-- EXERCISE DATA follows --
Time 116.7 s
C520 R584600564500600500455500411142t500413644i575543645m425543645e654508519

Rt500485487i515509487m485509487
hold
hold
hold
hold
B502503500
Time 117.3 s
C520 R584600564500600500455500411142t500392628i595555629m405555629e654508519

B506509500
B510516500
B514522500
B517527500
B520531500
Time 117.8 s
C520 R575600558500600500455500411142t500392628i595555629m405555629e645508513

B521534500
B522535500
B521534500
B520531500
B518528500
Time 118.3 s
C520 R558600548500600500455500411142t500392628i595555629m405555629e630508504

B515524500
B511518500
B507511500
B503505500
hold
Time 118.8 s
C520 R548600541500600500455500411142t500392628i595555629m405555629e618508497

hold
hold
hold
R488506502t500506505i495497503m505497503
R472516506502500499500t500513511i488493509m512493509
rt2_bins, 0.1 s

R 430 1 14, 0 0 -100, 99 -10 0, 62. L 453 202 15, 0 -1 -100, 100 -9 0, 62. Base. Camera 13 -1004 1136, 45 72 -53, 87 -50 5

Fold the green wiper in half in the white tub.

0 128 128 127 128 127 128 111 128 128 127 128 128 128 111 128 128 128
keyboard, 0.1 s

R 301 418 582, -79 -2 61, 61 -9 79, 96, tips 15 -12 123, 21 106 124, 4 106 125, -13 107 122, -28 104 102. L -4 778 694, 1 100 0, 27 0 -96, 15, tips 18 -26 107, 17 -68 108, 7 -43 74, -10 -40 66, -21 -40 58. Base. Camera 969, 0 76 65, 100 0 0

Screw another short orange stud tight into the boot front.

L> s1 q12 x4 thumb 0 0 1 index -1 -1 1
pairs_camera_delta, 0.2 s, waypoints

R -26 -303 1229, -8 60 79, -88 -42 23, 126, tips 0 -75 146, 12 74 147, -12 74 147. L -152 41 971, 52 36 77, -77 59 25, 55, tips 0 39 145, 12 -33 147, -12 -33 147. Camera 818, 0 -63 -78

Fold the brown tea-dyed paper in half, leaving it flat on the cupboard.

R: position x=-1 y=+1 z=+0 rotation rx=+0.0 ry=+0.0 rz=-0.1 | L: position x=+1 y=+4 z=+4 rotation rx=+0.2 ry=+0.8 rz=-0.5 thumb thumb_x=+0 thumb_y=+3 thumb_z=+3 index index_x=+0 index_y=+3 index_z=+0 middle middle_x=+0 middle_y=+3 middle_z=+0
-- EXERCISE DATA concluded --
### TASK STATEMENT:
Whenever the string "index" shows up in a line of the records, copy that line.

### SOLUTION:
L> s1 q12 x4 thumb 0 0 1 index -1 -1 1
R: position x=-1 y=+1 z=+0 rotation rx=+0.0 ry=+0.0 rz=-0.1 | L: position x=+1 y=+4 z=+4 rotation rx=+0.2 ry=+0.8 rz=-0.5 thumb thumb_x=+0 thumb_y=+3 thumb_z=+3 index index_x=+0 index_y=+3 index_z=+0 middle middle_x=+0 middle_y=+3 middle_z=+0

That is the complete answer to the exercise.